Beta

Solving In-Scene Text Translation: What Works, What Doesn’t, and What’s Next

Translating text in images is a challenging but necessary task for global communication. With our Image-to-Image Translation Model, we aim to develop a seamless solution that can extract, translate, and overlay text back into images while preserving their original style. Here’s a look at our progress so far, where we’re headed, and where we’d love your input.

Version 1: Core Pipeline

Our first iteration focuses on a four-step process to ensure high-quality text translation and integration:

OCR (Optical Character Recognition) – Extract text and bounding boxes from an image using PaddleOCR.
Define Target Text – Translate extracted text using our translation API.
Inpaint – Erase detected text areas, creating a clean canvas for new text placement.
Overlay – Render the translated text with a similar font in the erased areas to maintain visual consistency.

Image by AnyTrans

Current Progress

We have successfully implemented OCR extraction and text inpainting to remove existing text. The major challenge now lies in defining the geometry for text erasure and rendering—especially for complex cases like curved or stylized text. We are actively iterating on this problem to ensure smooth and natural-looking translations.

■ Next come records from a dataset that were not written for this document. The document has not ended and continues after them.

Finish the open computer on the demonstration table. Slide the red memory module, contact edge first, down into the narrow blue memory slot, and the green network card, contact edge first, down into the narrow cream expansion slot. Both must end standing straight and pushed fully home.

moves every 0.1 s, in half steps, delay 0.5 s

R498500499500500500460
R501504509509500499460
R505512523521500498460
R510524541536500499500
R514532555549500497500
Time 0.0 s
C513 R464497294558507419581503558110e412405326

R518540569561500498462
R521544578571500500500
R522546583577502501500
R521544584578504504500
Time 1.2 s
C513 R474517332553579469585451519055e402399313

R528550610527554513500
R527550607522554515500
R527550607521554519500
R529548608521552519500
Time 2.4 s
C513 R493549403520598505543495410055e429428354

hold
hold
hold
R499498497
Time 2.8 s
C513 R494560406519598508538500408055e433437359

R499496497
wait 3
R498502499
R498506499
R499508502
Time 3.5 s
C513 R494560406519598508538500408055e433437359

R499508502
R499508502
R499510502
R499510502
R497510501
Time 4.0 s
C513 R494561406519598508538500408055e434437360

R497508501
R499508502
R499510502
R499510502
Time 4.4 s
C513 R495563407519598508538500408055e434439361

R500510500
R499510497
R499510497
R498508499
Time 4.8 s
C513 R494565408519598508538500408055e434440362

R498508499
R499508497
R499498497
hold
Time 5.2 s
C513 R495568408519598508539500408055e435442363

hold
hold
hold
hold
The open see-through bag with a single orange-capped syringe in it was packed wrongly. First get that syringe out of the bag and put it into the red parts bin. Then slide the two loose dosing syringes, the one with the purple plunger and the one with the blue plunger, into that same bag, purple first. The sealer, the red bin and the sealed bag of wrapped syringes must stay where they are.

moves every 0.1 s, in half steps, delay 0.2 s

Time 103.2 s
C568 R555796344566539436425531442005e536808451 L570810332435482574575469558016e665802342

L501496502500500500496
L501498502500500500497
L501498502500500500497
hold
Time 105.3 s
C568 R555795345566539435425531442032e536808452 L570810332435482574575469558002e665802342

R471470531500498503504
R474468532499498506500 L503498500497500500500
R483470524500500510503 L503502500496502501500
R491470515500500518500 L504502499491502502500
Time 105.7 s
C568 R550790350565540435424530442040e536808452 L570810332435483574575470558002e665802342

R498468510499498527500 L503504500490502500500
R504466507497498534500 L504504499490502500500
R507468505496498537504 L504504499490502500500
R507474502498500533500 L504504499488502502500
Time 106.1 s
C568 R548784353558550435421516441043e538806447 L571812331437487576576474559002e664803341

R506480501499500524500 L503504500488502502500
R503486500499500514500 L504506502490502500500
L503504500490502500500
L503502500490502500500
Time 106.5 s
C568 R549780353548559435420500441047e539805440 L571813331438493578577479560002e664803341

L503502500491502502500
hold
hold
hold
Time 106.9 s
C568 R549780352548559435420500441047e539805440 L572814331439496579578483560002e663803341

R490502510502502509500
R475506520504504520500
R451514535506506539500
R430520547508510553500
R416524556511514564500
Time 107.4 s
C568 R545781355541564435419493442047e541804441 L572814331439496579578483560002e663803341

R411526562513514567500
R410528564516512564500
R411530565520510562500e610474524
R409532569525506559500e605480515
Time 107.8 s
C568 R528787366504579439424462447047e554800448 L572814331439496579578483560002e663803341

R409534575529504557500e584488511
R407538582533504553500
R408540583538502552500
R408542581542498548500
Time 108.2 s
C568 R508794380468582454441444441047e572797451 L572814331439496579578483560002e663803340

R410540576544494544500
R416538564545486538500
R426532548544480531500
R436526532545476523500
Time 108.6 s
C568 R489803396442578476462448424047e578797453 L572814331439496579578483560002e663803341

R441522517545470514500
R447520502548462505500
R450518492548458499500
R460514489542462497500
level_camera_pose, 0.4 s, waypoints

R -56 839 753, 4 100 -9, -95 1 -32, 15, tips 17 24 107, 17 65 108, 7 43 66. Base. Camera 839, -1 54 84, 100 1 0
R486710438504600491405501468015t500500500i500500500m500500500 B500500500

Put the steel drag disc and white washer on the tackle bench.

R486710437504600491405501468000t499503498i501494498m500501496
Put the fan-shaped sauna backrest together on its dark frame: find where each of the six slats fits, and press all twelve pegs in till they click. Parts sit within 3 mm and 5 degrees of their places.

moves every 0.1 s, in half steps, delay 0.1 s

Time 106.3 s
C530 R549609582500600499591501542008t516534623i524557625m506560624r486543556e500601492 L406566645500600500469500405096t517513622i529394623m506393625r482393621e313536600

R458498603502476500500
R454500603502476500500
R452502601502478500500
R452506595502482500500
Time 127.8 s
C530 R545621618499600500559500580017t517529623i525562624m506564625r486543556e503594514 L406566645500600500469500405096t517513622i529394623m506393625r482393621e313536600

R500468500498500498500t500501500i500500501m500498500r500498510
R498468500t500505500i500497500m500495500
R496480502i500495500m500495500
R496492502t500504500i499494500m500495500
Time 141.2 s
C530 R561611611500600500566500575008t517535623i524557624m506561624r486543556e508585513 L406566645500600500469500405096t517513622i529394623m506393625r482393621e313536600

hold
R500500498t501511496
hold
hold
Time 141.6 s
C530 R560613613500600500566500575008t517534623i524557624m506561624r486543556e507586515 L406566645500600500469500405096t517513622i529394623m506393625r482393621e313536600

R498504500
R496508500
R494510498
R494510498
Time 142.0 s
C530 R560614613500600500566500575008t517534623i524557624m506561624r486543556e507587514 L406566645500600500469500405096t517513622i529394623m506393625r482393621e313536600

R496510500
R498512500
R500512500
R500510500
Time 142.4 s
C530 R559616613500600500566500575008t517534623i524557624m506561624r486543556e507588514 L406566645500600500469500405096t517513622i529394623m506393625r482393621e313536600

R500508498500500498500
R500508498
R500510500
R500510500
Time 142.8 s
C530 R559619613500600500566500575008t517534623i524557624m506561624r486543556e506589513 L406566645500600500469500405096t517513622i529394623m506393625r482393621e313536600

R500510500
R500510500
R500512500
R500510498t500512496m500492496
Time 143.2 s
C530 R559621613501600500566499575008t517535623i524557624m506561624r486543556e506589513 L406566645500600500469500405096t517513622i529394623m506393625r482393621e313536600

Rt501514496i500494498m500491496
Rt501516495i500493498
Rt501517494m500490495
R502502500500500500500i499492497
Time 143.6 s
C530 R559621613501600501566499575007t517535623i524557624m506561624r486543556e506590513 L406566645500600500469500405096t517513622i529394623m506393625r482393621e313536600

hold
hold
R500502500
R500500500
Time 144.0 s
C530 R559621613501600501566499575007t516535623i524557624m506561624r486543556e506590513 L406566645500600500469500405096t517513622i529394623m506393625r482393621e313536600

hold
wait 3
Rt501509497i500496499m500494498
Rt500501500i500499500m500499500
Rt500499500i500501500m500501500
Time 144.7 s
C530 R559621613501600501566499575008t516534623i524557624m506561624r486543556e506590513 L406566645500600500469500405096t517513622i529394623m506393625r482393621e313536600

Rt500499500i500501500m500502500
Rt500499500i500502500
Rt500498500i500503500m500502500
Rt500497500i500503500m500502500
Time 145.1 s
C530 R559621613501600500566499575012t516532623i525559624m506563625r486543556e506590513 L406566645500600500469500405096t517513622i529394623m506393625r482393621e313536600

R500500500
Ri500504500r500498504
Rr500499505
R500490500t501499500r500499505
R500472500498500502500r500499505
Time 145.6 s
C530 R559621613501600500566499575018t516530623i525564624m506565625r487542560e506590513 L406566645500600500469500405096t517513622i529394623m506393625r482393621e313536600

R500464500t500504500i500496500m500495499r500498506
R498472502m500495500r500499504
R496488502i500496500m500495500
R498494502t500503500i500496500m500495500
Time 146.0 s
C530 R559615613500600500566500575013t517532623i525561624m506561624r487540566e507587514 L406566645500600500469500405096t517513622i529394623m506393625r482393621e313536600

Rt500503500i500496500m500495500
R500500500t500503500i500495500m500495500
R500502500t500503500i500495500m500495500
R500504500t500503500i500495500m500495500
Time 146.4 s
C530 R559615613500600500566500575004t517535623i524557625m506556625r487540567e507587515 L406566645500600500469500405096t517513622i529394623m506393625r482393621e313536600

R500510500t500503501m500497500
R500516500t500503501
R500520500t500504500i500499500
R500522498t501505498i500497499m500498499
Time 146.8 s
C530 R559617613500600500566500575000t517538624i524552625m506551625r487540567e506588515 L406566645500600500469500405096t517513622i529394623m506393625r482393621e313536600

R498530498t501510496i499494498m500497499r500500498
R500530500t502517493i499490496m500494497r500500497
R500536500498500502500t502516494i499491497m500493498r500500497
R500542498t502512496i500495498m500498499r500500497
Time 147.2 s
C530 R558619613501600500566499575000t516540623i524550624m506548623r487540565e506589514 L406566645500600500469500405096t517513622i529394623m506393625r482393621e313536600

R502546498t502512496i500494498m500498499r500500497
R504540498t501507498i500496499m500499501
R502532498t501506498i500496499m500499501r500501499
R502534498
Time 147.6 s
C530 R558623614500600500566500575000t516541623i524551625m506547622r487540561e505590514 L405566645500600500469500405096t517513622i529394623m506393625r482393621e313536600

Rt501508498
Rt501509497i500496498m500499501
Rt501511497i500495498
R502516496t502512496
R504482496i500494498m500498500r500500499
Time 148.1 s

How should we handle cases where text follows a non-linear path? Can we ensure new text blends naturally into different textures? These are some of the open questions we’re still working through.

Version 2: Can a Diffusion Model Solve This?

While our first version lays the groundwork, our long-term goal is to train a diffusion model capable of generating high-quality translated text in any language and script. This will allow for more accurate text placement and rendering, especially for non-Latin languages like Hindi, Arabic, and Chinese.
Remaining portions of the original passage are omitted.